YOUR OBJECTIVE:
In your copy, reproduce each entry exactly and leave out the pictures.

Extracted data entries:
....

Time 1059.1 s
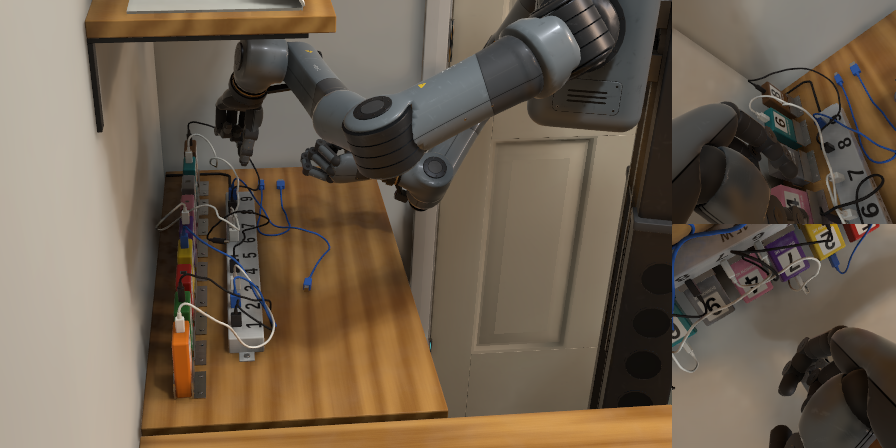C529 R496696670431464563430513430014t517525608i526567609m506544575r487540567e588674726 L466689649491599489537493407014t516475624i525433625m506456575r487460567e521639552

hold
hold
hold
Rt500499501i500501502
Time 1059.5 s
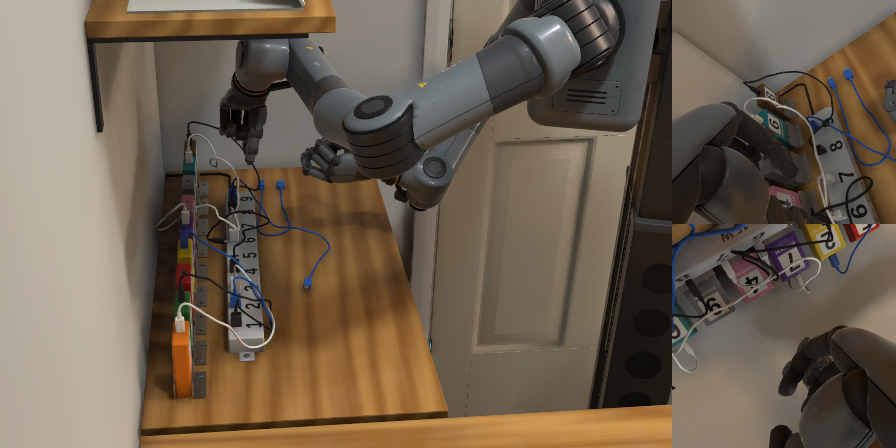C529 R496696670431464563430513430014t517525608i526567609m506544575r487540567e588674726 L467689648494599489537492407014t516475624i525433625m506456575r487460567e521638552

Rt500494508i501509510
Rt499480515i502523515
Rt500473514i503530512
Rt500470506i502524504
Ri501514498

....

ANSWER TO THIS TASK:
Time 1059.1 s
C529 R496696670431464563430513430014t517525608i526567609m506544575r487540567e588674726 L466689649491599489537493407014t516475624i525433625m506456575r487460567e521639552

hold
hold
hold
Rt500499501i500501502
Time 1059.5 s
C529 R496696670431464563430513430014t517525608i526567609m506544575r487540567e588674726 L467689648494599489537492407014t516475624i525433625m506456575r487460567e521638552

Rt500494508i501509510
Rt499480515i502523515
Rt500473514i503530512
Rt500470506i502524504
Ri501514498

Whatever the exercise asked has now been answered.